From a46ef99d80817a167477ed1c8b4d90ee0c2e726f Mon Sep 17 00:00:00 2001
From: Linus Torvalds <torvalds@linux-foundation.org>
Date: Fri, 20 Apr 2012 16:20:01 -0700
Subject: VM: add "vm_munmap()" helper function

Like the vm_brk() function, this is the same as "do_munmap()", except it
does the VM locking for the caller.

Signed-off-by: Linus Torvalds <torvalds@linux-foundation.org>
---
 fs/aio.c | 7 ++-----
 1 file changed, 2 insertions(+), 5 deletions(-)

(limited to 'fs')

diff --git a/fs/aio.c b/fs/aio.c
index da88760..99bd790 100644
--- a/fs/aio.c
+++ b/fs/aio.c
@@ -92,11 +92,8 @@ static void aio_free_ring(struct kioctx *ctx)
 	for (i=0; i<info->nr_pages; i++)
 		put_page(info->ring_pages[i]);
 
-	if (info->mmap_size) {
-		down_write(&ctx->mm->mmap_sem);
-		do_munmap(ctx->mm, info->mmap_base, info->mmap_size);
-		up_write(&ctx->mm->mmap_sem);
-	}
+	if (info->mmap_size)
+		vm_munmap(ctx->mm, info->mmap_base, info->mmap_size);
 
 	if (info->ring_pages && info->ring_pages != info->internal_pages)
 		kfree(info->ring_pages);
-- 
cgit v1.1


From 6be5ceb02e98eaf6cfc4f8b12a896d04023f340d Mon Sep 17 00:00:00 2001
From: Linus Torvalds <torvalds@linux-foundation.org>
Date: Fri, 20 Apr 2012 17:13:58 -0700
Subject: VM: add "vm_mmap()" helper function

This continues the theme started with vm_brk() and vm_munmap():
vm_mmap() does the same thing as do_mmap(), but additionally does the
required VM locking.

This uninlines (and rewrites it to be clearer) do_mmap(), which sadly
duplicates it in mm/mmap.c and mm/nommu.c.  But that way we don't have
to export our internal do_mmap_pgoff() function.

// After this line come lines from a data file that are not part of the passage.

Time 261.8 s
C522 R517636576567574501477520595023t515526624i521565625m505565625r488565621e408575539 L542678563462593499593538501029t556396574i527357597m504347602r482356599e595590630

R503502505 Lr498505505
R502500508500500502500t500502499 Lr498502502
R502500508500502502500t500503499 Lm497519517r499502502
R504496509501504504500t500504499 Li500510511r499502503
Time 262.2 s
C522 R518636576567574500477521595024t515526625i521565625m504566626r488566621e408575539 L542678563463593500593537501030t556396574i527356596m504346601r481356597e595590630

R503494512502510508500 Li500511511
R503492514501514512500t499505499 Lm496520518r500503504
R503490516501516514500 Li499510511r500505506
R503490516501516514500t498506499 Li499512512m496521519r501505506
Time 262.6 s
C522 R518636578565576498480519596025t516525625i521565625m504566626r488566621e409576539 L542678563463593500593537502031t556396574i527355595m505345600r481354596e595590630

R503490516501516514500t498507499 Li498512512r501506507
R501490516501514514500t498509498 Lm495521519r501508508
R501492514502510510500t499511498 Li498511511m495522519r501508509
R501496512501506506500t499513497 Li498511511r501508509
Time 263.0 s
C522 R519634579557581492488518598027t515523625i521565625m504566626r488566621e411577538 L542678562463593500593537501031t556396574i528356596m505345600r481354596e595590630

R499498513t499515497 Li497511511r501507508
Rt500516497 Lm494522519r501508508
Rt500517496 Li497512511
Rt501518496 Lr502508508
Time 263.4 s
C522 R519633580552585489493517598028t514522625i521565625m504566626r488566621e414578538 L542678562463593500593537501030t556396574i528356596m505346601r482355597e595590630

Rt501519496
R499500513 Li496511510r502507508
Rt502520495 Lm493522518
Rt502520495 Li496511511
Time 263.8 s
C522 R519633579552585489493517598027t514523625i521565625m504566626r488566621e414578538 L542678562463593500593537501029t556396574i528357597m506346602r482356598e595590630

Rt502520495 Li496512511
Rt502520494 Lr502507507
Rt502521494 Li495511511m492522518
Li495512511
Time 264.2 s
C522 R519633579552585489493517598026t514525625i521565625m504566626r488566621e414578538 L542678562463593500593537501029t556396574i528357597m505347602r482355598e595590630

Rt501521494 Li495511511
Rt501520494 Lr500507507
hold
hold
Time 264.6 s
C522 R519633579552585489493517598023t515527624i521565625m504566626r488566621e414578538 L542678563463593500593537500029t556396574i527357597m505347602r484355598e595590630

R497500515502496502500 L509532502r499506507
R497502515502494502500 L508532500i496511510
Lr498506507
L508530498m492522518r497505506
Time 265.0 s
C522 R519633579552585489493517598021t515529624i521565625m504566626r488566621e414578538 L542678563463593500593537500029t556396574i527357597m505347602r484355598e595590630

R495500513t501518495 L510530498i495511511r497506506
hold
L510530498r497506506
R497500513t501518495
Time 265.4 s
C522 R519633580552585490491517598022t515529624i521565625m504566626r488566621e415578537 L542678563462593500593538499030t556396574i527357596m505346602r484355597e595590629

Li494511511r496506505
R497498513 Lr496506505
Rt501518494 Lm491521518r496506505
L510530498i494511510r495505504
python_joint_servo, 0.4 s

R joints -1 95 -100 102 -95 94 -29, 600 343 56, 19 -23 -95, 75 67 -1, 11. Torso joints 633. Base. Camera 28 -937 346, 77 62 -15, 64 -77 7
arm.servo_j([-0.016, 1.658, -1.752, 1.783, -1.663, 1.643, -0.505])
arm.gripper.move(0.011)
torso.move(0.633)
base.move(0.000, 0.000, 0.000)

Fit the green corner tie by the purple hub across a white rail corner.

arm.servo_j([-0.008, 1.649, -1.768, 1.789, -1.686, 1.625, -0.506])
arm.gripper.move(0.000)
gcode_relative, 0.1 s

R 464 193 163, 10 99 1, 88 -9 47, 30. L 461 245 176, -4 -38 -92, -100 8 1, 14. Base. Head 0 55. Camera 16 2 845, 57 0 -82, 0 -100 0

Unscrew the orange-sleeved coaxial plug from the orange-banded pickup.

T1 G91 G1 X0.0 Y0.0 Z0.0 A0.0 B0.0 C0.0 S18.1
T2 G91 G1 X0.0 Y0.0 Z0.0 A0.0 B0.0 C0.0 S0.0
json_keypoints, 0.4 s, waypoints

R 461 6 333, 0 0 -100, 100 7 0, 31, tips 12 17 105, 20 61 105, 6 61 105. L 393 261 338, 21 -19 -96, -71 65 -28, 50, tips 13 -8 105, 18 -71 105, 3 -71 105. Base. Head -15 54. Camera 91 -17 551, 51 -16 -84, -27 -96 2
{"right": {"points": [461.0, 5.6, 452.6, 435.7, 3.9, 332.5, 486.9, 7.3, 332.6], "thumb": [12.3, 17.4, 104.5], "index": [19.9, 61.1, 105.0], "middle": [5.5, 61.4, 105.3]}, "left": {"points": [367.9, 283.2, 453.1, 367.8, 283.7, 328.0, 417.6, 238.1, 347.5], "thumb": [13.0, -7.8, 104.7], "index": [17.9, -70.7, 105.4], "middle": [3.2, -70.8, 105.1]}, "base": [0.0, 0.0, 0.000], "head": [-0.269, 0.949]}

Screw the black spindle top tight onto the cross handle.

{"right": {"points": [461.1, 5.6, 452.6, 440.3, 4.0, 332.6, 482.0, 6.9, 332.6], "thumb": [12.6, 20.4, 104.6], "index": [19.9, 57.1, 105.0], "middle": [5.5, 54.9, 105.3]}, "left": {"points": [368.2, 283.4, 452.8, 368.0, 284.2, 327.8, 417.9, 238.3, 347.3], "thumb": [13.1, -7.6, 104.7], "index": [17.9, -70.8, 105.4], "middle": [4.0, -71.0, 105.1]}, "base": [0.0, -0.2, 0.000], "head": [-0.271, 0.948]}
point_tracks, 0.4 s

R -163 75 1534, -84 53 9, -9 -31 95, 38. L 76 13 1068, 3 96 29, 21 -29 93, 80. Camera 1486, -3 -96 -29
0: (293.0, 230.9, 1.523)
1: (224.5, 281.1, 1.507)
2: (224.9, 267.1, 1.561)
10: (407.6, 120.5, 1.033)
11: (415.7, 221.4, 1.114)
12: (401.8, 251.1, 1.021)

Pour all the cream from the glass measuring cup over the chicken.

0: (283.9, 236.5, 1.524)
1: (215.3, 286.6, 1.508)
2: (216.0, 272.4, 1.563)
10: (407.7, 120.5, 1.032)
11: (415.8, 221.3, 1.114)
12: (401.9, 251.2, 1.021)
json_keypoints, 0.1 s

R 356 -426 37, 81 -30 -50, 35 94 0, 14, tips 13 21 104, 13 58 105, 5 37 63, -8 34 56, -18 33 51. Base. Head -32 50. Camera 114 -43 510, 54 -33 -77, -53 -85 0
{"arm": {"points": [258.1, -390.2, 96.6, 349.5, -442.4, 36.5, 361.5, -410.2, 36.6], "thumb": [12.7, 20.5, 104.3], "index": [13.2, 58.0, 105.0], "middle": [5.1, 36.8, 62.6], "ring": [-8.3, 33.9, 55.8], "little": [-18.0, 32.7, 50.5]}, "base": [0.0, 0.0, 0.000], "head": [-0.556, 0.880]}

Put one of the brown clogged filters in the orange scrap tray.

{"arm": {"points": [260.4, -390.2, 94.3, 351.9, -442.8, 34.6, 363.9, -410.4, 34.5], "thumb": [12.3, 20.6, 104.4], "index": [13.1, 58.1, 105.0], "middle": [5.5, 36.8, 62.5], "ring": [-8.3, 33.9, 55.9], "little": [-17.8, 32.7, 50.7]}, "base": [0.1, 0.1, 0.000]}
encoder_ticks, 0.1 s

Some day we hopefully don't have to export do_mmap() either, if all
modular users can become the simpler vm_mmap() instead.  We're actually
very close to that already, with the notable exception of the (broken)
use in i810, and a couple of stragglers in binfmt_elf.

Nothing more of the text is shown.